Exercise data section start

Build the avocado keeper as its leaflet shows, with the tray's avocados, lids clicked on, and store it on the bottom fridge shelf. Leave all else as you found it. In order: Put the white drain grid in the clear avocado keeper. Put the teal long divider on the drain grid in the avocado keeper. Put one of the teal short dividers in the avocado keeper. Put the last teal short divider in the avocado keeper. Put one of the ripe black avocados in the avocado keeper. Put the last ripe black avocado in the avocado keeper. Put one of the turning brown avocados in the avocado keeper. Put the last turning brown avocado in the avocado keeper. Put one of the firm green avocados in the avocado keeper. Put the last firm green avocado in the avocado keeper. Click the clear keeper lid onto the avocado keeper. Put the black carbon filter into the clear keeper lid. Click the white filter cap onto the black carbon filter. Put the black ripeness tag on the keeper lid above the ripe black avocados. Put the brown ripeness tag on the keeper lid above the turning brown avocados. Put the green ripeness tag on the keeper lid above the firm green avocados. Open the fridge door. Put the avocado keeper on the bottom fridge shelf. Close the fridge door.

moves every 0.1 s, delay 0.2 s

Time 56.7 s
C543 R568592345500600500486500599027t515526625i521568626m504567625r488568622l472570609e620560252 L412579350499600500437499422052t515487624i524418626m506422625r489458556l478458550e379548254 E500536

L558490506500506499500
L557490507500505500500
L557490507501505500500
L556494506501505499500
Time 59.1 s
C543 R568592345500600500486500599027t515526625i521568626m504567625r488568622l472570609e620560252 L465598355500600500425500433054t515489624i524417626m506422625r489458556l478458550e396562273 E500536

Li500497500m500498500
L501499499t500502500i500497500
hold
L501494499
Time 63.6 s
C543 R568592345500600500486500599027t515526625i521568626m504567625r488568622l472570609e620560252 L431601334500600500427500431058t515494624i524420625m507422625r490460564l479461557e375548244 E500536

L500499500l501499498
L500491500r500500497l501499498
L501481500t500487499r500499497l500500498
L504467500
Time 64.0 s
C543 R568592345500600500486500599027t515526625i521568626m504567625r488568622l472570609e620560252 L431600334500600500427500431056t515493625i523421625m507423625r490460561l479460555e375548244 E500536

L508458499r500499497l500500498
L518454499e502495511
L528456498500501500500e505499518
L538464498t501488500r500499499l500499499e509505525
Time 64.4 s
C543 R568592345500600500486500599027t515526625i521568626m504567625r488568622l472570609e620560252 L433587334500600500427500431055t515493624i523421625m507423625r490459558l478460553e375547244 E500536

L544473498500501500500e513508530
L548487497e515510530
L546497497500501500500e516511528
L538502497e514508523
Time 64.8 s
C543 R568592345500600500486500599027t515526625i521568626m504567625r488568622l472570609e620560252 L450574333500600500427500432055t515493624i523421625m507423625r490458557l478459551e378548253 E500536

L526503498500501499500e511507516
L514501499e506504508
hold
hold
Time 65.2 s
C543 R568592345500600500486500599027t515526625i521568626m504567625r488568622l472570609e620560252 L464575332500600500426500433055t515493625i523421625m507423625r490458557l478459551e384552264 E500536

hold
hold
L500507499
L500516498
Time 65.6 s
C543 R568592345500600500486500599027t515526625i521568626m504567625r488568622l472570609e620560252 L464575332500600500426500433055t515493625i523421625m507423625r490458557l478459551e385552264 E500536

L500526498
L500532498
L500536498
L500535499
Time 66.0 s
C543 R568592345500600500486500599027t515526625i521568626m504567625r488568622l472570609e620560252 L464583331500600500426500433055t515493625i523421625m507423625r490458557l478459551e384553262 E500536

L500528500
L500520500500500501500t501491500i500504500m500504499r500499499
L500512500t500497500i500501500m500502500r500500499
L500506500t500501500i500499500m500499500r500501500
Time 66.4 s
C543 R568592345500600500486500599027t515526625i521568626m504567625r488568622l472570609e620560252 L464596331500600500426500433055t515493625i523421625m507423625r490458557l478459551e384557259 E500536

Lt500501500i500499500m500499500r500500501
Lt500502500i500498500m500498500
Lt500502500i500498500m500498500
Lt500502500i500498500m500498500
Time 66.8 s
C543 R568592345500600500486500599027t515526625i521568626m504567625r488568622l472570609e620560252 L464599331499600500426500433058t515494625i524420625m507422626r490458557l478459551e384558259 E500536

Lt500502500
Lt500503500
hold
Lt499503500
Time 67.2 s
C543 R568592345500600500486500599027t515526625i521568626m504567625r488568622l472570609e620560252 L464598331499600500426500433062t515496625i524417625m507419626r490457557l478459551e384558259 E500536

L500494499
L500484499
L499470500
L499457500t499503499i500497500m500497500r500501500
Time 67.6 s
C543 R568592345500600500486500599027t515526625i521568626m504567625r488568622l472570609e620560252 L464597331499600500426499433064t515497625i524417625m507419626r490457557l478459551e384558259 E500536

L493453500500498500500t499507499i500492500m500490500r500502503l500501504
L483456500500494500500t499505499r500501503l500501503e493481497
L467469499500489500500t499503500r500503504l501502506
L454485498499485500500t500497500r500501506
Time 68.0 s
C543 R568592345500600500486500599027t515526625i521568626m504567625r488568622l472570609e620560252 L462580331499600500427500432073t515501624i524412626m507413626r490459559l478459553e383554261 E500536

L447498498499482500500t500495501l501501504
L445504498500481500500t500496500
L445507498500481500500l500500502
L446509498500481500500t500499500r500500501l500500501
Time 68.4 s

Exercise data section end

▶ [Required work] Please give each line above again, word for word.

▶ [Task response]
Build the avocado keeper as its leaflet shows, with the tray's avocados, lids clicked on, and store it on the bottom fridge shelf. Leave all else as you found it. In order: Put the white drain grid in the clear avocado keeper. Put the teal long divider on the drain grid in the avocado keeper. Put one of the teal short dividers in the avocado keeper. Put the last teal short divider in the avocado keeper. Put one of the ripe black avocados in the avocado keeper. Put the last ripe black avocado in the avocado keeper. Put one of the turning brown avocados in the avocado keeper. Put the last turning brown avocado in the avocado keeper. Put one of the firm green avocados in the avocado keeper. Put the last firm green avocado in the avocado keeper. Click the clear keeper lid onto the avocado keeper. Put the black carbon filter into the clear keeper lid. Click the white filter cap onto the black carbon filter. Put the black ripeness tag on the keeper lid above the ripe black avocados. Put the brown ripeness tag on the keeper lid above the turning brown avocados. Put the green ripeness tag on the keeper lid above the firm green avocados. Open the fridge door. Put the avocado keeper on the bottom fridge shelf. Close the fridge door.

moves every 0.1 s, delay 0.2 s

Time 56.7 s
C543 R568592345500600500486500599027t515526625i521568626m504567625r488568622l472570609e620560252 L412579350499600500437499422052t515487624i524418626m506422625r489458556l478458550e379548254 E500536

L558490506500506499500
L557490507500505500500
L557490507501505500500
L556494506501505499500
Time 59.1 s
C543 R568592345500600500486500599027t515526625i521568626m504567625r488568622l472570609e620560252 L465598355500600500425500433054t515489624i524417626m506422625r489458556l478458550e396562273 E500536

Li500497500m500498500
L501499499t500502500i500497500
hold
L501494499
Time 63.6 s
C543 R568592345500600500486500599027t515526625i521568626m504567625r488568622l472570609e620560252 L431601334500600500427500431058t515494624i524420625m507422625r490460564l479461557e375548244 E500536

L500499500l501499498
L500491500r500500497l501499498
L501481500t500487499r500499497l500500498
L504467500
Time 64.0 s
C543 R568592345500600500486500599027t515526625i521568626m504567625r488568622l472570609e620560252 L431600334500600500427500431056t515493625i523421625m507423625r490460561l479460555e375548244 E500536

L508458499r500499497l500500498
L518454499e502495511
L528456498500501500500e505499518
L538464498t501488500r500499499l500499499e509505525
Time 64.4 s
C543 R568592345500600500486500599027t515526625i521568626m504567625r488568622l472570609e620560252 L433587334500600500427500431055t515493624i523421625m507423625r490459558l478460553e375547244 E500536

L544473498500501500500e513508530
L548487497e515510530
L546497497500501500500e516511528
L538502497e514508523
Time 64.8 s
C543 R568592345500600500486500599027t515526625i521568626m504567625r488568622l472570609e620560252 L450574333500600500427500432055t515493624i523421625m507423625r490458557l478459551e378548253 E500536

L526503498500501499500e511507516
L514501499e506504508
hold
hold
Time 65.2 s
C543 R568592345500600500486500599027t515526625i521568626m504567625r488568622l472570609e620560252 L464575332500600500426500433055t515493625i523421625m507423625r490458557l478459551e384552264 E500536

hold
hold
L500507499
L500516498
Time 65.6 s
C543 R568592345500600500486500599027t515526625i521568626m504567625r488568622l472570609e620560252 L464575332500600500426500433055t515493625i523421625m507423625r490458557l478459551e385552264 E500536

L500526498
L500532498
L500536498
L500535499
Time 66.0 s
C543 R568592345500600500486500599027t515526625i521568626m504567625r488568622l472570609e620560252 L464583331500600500426500433055t515493625i523421625m507423625r490458557l478459551e384553262 E500536

L500528500
L500520500500500501500t501491500i500504500m500504499r500499499
L500512500t500497500i500501500m500502500r500500499
L500506500t500501500i500499500m500499500r500501500
Time 66.4 s
C543 R568592345500600500486500599027t515526625i521568626m504567625r488568622l472570609e620560252 L464596331500600500426500433055t515493625i523421625m507423625r490458557l478459551e384557259 E500536

Lt500501500i500499500m500499500r500500501
Lt500502500i500498500m500498500
Lt500502500i500498500m500498500
Lt500502500i500498500m500498500
Time 66.8 s
C543 R568592345500600500486500599027t515526625i521568626m504567625r488568622l472570609e620560252 L464599331499600500426500433058t515494625i524420625m507422626r490458557l478459551e384558259 E500536

Lt500502500
Lt500503500
hold
Lt499503500
Time 67.2 s
C543 R568592345500600500486500599027t515526625i521568626m504567625r488568622l472570609e620560252 L464598331499600500426500433062t515496625i524417625m507419626r490457557l478459551e384558259 E500536

L500494499
L500484499
L499470500
L499457500t499503499i500497500m500497500r500501500
Time 67.6 s
C543 R568592345500600500486500599027t515526625i521568626m504567625r488568622l472570609e620560252 L464597331499600500426499433064t515497625i524417625m507419626r490457557l478459551e384558259 E500536

L493453500500498500500t499507499i500492500m500490500r500502503l500501504
L483456500500494500500t499505499r500501503l500501503e493481497
L467469499500489500500t499503500r500503504l501502506
L454485498499485500500t500497500r500501506
Time 68.0 s
C543 R568592345500600500486500599027t515526625i521568626m504567625r488568622l472570609e620560252 L462580331499600500427500432073t515501624i524412626m507413626r490459559l478459553e383554261 E500536

L447498498499482500500t500495501l501501504
L445504498500481500500t500496500
L445507498500481500500l500500502
L446509498500481500500t500499500r500500501l500500501
Time 68.4 s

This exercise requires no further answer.